Spark Dataframe Minus Minutes Operation In Scala
How to perform minus operation on a date type or timestamp time.
Assume that you have following data set and you would like to perform minus/plus operation to the date/timestemp field.
id | cr_date
1 | 2017-03-17 11:12:00
2 | 2017-03-17 15:10:00
You first convert the field to unix timestemp and then call minus operation or plus operation and then finally convert the field to appropriate formate
df.select(from_unixtime(unix_timestamp(col("cr_dt")).minus(5 * 60), "YYYY-MM-dd HH:mm:ss"))

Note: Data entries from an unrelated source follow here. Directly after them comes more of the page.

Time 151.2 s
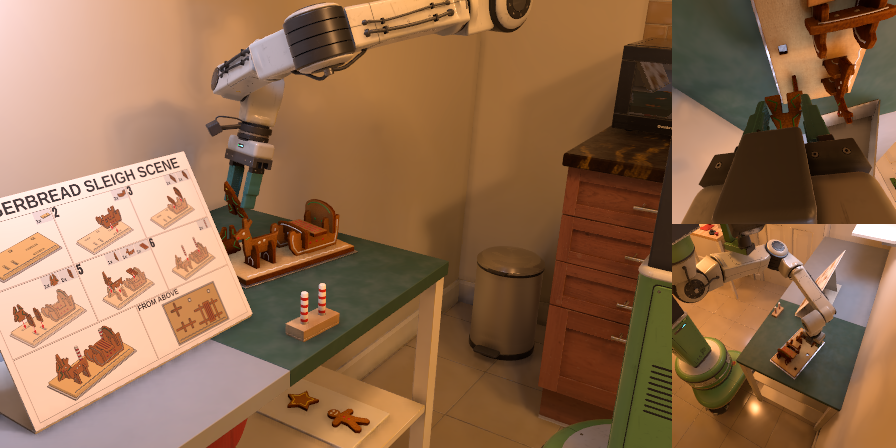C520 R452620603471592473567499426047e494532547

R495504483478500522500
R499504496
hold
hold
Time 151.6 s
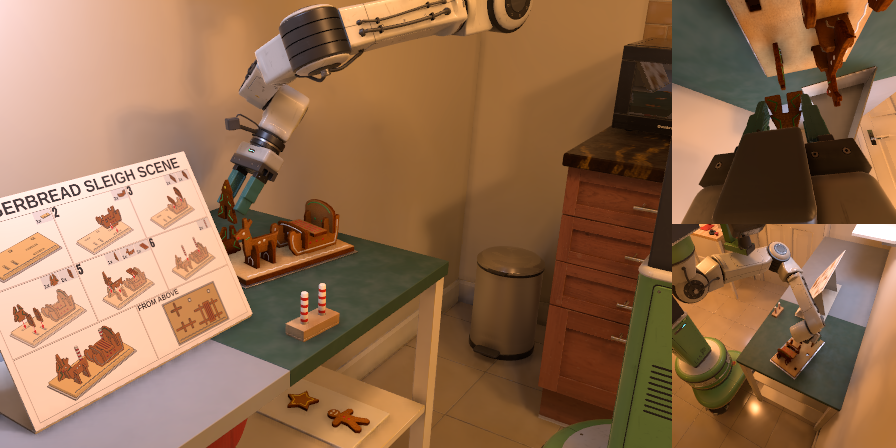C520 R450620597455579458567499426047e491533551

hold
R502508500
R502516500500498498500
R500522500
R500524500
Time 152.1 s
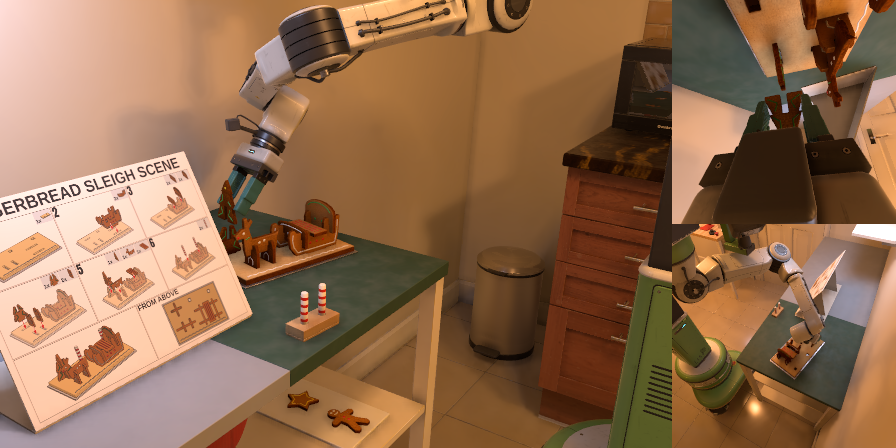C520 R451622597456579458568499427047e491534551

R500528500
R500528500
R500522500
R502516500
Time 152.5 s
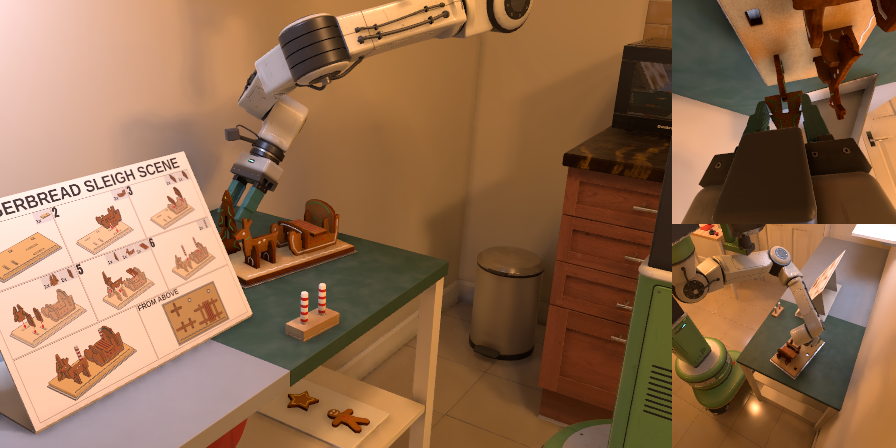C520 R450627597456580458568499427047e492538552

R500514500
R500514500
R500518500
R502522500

The result will appear as below
id | cr_date
1 | 2017-03-17 11:07:00
2 | 2017-03-17 15:05:00
There is another important point to remember while performing minus operation. For example that you have a data frame with the timestamp "2015-01-01 00:00:00" when applying:
df.select(from_unixtime(unix_timestamp(col("cr_dt")).minus(5 * 60), "YYYY-MM-dd HH:mm:ss"))
The result is "2015-12-31 23:55:00" however expected result is "2014-12-31 23:55:00". It seems that this is due to having "YYYY" as opposed to "yyyy". Making this change:
df.select(from_unixtime(unix_timestamp(col("cr_dt")).minus(5 * 60), "yyyy-MM-dd HH:mm:ss"))
Gives the result what we are looking for.